Thursday Comics Hangover: Check this one out

There is no better way to kill time in Georgetown than the Fantagraphics Bookstore and Gallery. I could lose an hour or more in the half-off damaged room in the back of the store alone, with its weird mixture of old promotional comics, dented-up copies of new Fantagraphics books and weird old foreign language editions of popular books.

But the best browsing at Fantagraphics is the minicomics, which have spread from a display at the front of the store to a few racks around the space. Local and national talent blur together on the minicomics shelves, and new books and used books all look the same.

I picked up a copy of Katie Fricas's minicomic Checked Out: L'autobiographie d'une Bibliophile. It's listed as issue number one, though there's no sign on the shelves if Fricas ever published a second issue — or even when she first published Checked Out. There's a "2018" spelled out on the back page, so maybe it came out somewhere in that yearlong window? Who can say?

Still, if you're spending time on a site called the Seattle Review of Books, odds are good you'd enjoy Checked Out. The book is split into two main stories with a few gag strips, all having something to do — at least peripherally — with libraries. The first story is about Fricas's childhood love affair with Lois Lowry's young adult novel A Summer to Die, which she encountered at the library.

In Checked Out, Fricas uses watercolors to great effect: the colors all bleed into each other, simulating the fading effect of memory and the vividness of youth. There's a kind of unsettling paranoia to the way the colors saturate every inch of every page, disrespecting panel borders and turning each page into a closeup of Fricas's psyche.

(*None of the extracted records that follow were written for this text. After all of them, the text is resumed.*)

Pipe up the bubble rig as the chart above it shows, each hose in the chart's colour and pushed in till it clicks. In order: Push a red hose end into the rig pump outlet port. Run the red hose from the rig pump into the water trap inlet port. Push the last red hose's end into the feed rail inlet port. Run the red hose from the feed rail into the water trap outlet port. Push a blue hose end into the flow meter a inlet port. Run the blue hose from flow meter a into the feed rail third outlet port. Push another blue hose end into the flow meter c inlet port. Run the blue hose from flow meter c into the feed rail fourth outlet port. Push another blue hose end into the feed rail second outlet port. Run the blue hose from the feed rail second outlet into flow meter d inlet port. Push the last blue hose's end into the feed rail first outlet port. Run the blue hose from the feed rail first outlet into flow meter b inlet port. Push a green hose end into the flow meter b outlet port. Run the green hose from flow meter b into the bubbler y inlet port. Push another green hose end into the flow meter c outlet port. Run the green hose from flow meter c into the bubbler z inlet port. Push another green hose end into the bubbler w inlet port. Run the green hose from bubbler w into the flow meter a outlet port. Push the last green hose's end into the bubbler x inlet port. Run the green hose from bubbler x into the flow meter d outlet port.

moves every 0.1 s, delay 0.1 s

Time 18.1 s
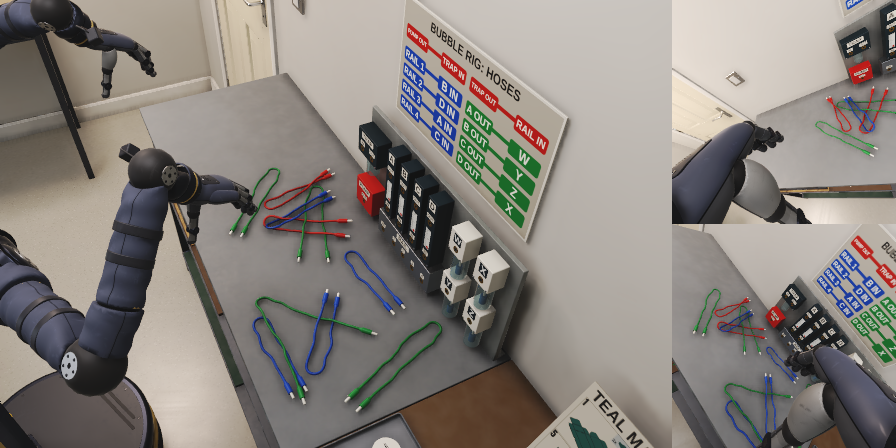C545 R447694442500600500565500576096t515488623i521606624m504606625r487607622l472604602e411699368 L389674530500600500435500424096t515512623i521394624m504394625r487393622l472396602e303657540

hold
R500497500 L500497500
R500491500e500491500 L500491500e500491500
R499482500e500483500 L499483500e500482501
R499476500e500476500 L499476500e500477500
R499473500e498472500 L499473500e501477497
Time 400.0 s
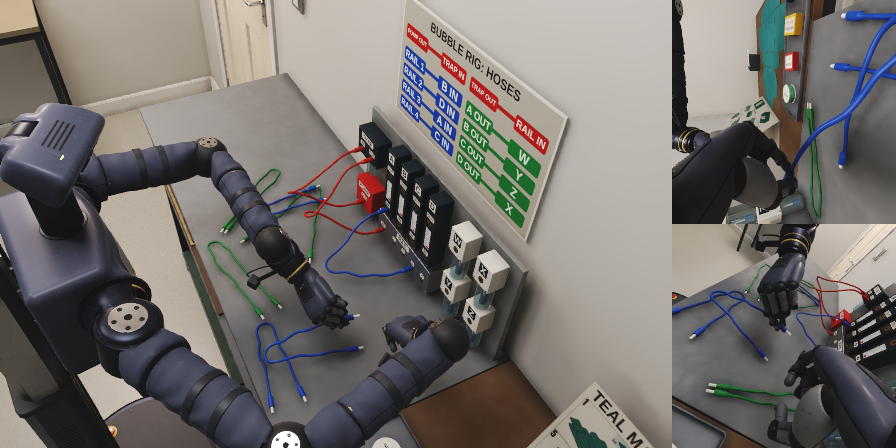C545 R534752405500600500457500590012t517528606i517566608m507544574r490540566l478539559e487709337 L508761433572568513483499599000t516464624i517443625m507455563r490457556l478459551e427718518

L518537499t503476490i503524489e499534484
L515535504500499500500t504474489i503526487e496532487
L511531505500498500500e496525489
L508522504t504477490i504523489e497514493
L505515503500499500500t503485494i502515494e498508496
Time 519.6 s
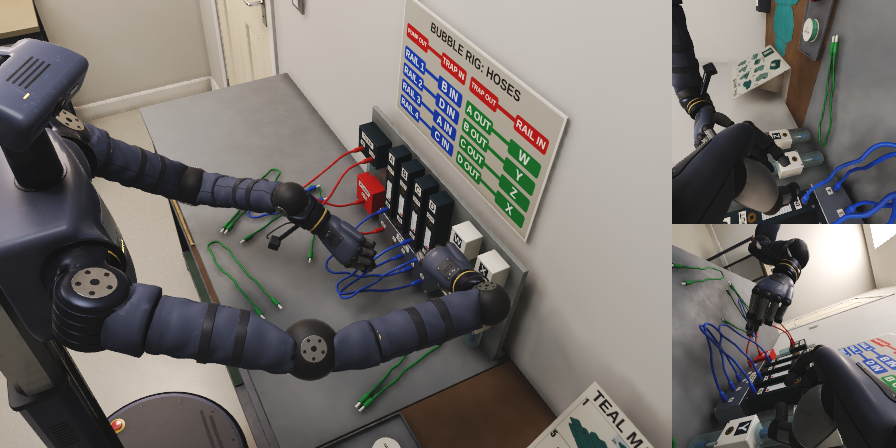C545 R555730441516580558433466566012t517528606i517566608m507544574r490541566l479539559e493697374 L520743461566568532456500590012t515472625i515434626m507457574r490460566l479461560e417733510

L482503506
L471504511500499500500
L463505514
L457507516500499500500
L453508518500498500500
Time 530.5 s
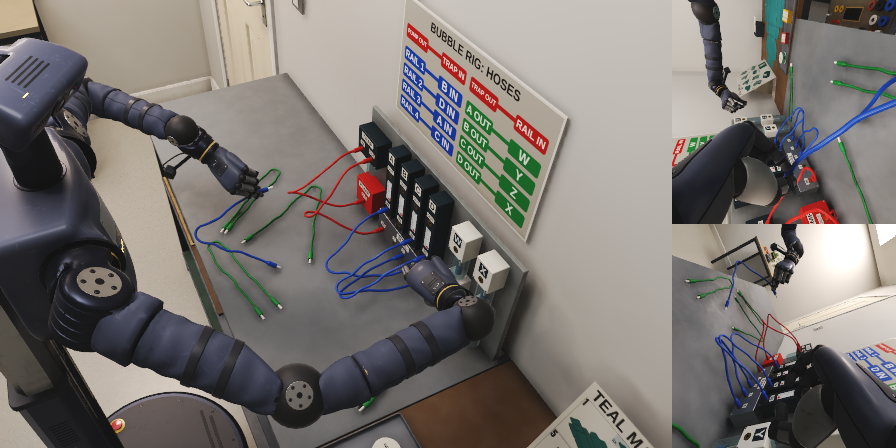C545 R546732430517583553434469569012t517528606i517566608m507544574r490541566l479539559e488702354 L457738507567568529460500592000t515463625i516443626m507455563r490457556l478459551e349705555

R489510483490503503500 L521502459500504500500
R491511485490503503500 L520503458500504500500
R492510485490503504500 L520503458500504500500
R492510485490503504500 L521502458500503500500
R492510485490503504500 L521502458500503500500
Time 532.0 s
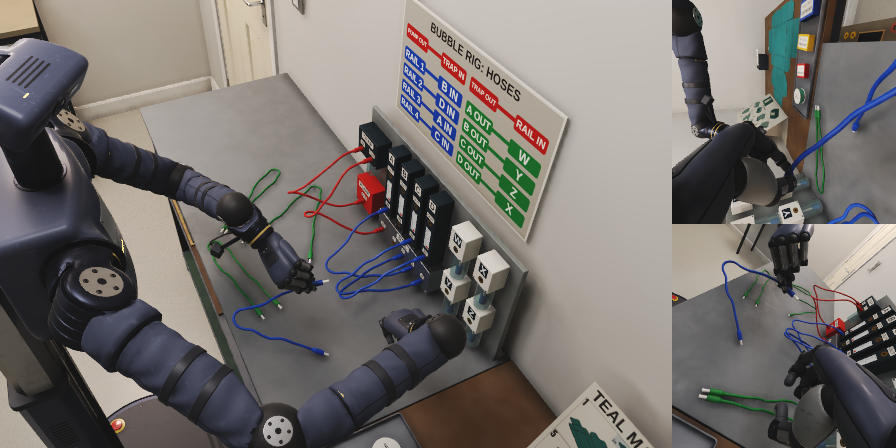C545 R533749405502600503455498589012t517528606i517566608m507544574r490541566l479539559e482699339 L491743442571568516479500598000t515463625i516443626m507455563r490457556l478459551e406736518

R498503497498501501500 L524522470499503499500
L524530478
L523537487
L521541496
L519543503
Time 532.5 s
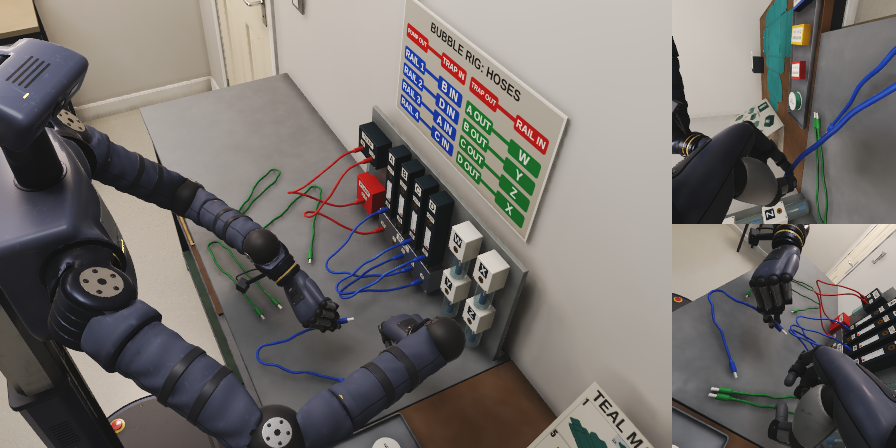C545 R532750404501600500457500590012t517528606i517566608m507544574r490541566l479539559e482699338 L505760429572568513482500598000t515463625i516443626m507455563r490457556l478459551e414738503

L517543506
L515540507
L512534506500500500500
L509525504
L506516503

"I remember being little and looking out the windows of the children's library," Fricas writes, "wondering why the books out there were classified as 'adult.' What could possibly be in them that was different from all the other books I could read? Did they use different kind of words?"

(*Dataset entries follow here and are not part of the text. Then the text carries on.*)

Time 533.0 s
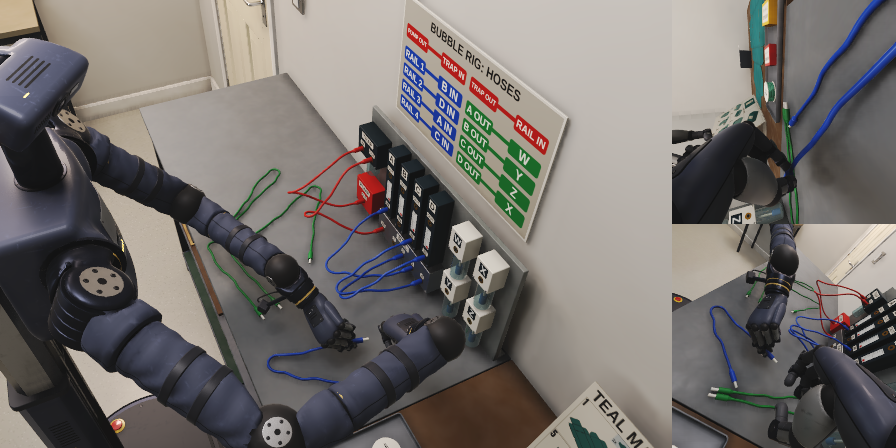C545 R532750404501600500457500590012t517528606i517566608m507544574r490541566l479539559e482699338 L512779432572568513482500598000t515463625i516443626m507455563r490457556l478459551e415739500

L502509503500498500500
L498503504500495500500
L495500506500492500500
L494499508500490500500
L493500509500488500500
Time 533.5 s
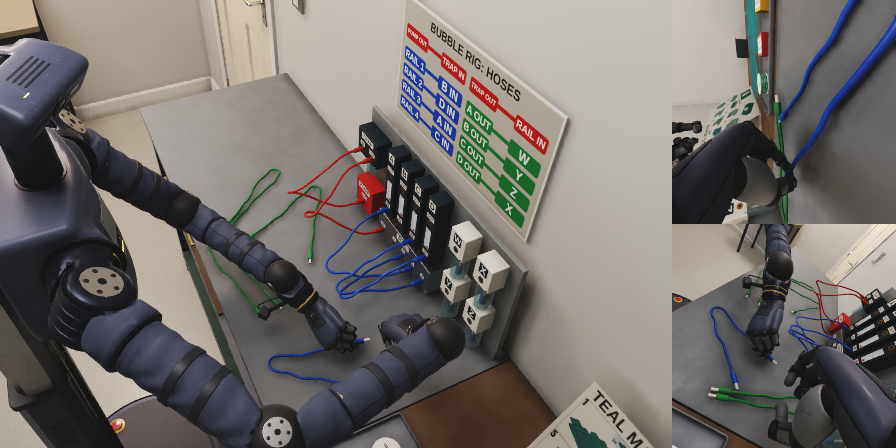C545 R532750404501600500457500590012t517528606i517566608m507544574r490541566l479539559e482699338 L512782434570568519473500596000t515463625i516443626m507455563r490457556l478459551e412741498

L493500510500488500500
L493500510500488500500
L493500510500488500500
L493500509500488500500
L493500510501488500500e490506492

She concludes, "I still don't know the answer to this question."

In Checked Out's second story, an adult Fricas, now a library worker herself, tracks an older patron's descent into infirmity and death through her visits to the library. The older woman, a glamorous lady named Mrs Hirsch, has difficulty taking the stairs. Then she sends her doorman to pick up her books. Then, nothing.

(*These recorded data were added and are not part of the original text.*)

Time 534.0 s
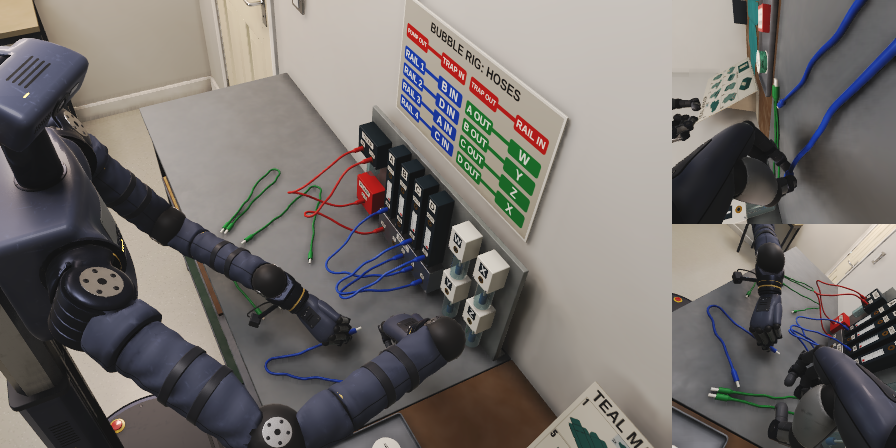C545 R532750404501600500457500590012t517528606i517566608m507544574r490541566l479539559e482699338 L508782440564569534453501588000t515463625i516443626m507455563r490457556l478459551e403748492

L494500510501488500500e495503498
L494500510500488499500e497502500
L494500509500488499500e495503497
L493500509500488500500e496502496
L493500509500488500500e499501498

That Fricas manages to pack vignettes that stretch from childhood to to death from old age into a single six-dollar minicomic is a feat worth celebrating. But that she's able to do it with a bold and gaudy watercolor style that is at once unsettling and stunning is practically unbelievable. This is a beautiful, thoughtful, vivid memoir told in books. In other words, it's exactly the kind of find that makes an afternoon spent browsing feel wholly worth it, and then some.